Le pediré a Isaac que denuncie a su vecino. Esperaré a mañana porque ahora debe estar colapsado. Es lo mejor. La otra opción es que nos maten por la calle cualquier día. De hecho, solo la suerte ha impedido que David acabe peor esta noche. Es curioso que hable de suerte cuando mi colega ha terminado con la cara reventada. ¿Qué riesgo corremos si denunciamos?, ¿una represalia?, ¿y qué más da? Esa gente ya nos ha agredido. El tema de las plantas tampoco es un impedimento para acudir a la policía, ya que nadie va a mencionar un suceso en el que aparece una plantación ilegal. Joder. Tendríamos que haber actuado como personas normales desde el principio y dejarnos de historias de mafiosos. ¿Os acordáis cuando Isaac decía que su hermano había solucionado el problema? Era obvio que un tío con la cara del vecino no se iba a creer que le habían robado otras personas. Igual de obvio era que no nos iba a dejar en paz.

Por otro lado, mis padres se han cabreado de lo lindo al enterarse que hace unas semanas ya estuve en urgencias. Aunque fui allí por David, no me voy a salvar del castigo. Si lo llego a saber, habría invertido estás últimas semanas en probar todas las drogas del mundo y apuñalar a la gente que me cae mal, porque las consecuencias habrían sido las mismas. Es una broma. Si lo hubiera hecho, lo más probable es que estuviera muerto o en una cárcel para menores. Además, no tengo ninguna inquietud por ir más allá del alcohol ni tendencias psicópatas, por lo que no hace falta que nadie se asuste.

Pese a todo, ha habido algo bueno esta noche: Sara. Al margen de esta especie de maldición que me impide acercarme a ella en ciertos momentos, me siento eufórico por nuestra pequeña charla.

Hostia puta. Me despierto y lo primero que pienso es que se me olvidó hablar con Ainhoa al volver a casa. Seguro que me habrá echado un mal de ojo. Le escribo para pedirle perdón y explicarle lo que pasó. Mientras mayor es la impaciencia con la que espero una respuesta, más tardan en responderme y más lento pasa el tiempo. Mando otro whats a David en el que le pregunto cómo se encuentra. Se limita a responder: «bien».

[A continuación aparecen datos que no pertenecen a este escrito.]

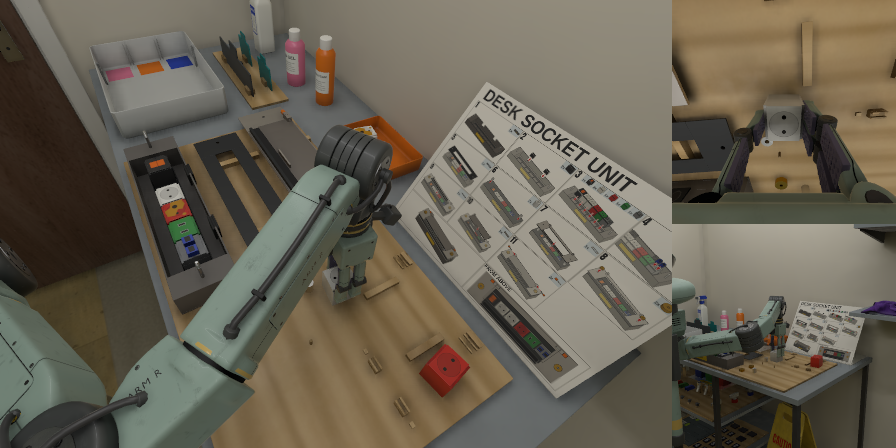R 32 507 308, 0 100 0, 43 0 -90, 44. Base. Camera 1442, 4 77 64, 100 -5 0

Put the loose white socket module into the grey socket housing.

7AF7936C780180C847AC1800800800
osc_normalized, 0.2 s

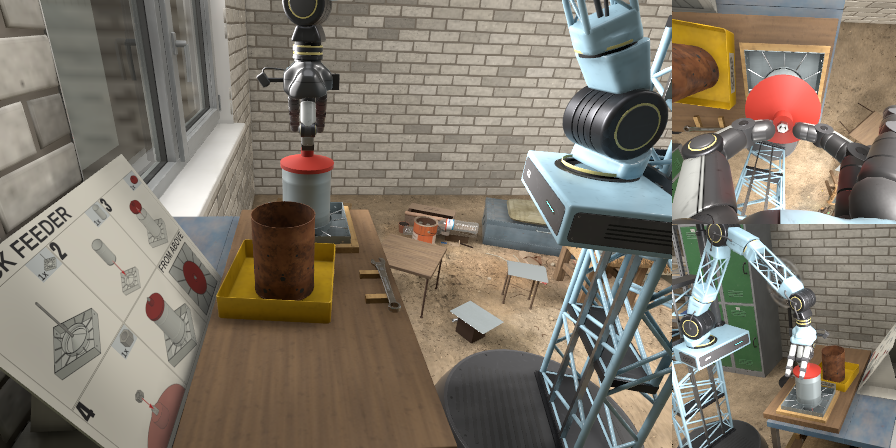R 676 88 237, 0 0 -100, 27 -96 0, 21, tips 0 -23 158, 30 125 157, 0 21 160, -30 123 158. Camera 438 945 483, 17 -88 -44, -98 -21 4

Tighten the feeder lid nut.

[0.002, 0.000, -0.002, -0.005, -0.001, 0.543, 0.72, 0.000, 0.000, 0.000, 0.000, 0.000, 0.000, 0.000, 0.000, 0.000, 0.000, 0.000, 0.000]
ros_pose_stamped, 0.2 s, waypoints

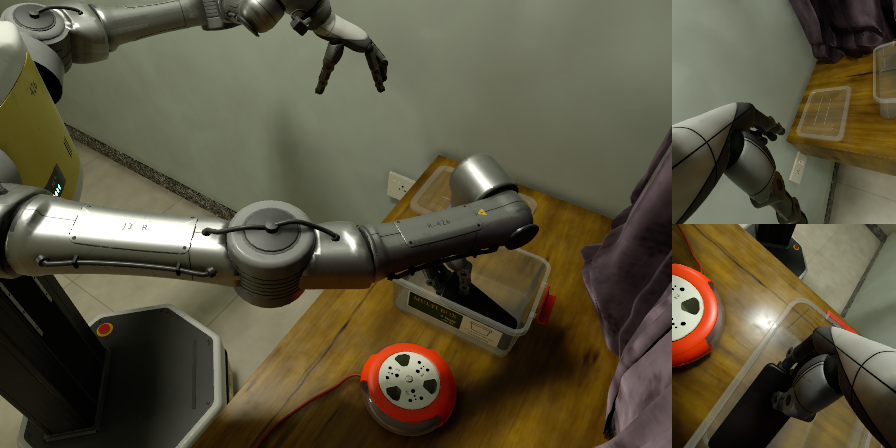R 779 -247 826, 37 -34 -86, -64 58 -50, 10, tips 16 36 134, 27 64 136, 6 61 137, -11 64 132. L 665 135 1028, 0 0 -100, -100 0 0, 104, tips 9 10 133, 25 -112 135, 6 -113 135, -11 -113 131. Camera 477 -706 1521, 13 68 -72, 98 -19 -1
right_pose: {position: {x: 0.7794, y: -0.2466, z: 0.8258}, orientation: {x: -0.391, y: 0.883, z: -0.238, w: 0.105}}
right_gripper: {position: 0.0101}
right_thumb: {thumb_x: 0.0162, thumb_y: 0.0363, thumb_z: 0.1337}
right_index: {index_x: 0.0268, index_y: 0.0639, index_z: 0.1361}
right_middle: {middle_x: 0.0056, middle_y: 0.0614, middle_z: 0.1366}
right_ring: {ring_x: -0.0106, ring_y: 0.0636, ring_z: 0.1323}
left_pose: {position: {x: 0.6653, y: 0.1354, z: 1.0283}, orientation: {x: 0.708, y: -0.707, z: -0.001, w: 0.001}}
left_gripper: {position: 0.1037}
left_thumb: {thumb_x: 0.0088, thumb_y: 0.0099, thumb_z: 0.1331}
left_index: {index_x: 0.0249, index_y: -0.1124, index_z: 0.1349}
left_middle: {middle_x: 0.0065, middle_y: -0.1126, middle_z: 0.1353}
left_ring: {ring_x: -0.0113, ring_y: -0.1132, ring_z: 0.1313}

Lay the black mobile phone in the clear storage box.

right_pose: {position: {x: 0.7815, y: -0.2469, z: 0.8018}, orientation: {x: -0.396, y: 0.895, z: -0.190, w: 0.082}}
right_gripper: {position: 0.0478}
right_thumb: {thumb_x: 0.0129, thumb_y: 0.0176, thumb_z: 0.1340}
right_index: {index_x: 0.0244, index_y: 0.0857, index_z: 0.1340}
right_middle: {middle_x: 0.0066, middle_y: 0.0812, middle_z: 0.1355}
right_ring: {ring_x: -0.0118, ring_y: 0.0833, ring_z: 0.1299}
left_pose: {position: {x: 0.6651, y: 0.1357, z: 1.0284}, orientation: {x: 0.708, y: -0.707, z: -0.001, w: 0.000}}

Isaac me llama al mediodía.

—¿Cómo estás? —me pregunta.

—Bien.

Oigo su respiración al otro lado de la línea.

—Vaya mierda —dice.

—Pues sí.

—¿Has hablado con David?

—Le he preguntado cómo está.

—¿Te ha respondido?

—Sí, bueno.

—¿Qué quieres decir?

—Me ha escrito que está bien y ya —le respondo.

—Igual que a mí. —Suspira—. Le he llamado, pero no me lo coge.

—Seguramente no tiene ganas de hablar. Es normal.

—Sí. —Se queda callado un momento—. Oye, ¿puedes quedar?

—¿Ahora?

—Si puedes.

—Pues no lo sé —le digo—. Se lo pregunto a mis padres, pero no creo que me dejen. Están cabreadísimos.

—Vale. Ya me dices algo.

Salgo de la habitación dispuesto a ir a la guerra. Estás cosas tengo que hablarlas con mi madre. Si logro convencerla de lo que sea, ella se encargará de convencer a mi padre.

Fieles a los roles tradicionales de género, mi padre ocupa el sofá, frente al televisor, y mi madre está en la cocina preparando la comida.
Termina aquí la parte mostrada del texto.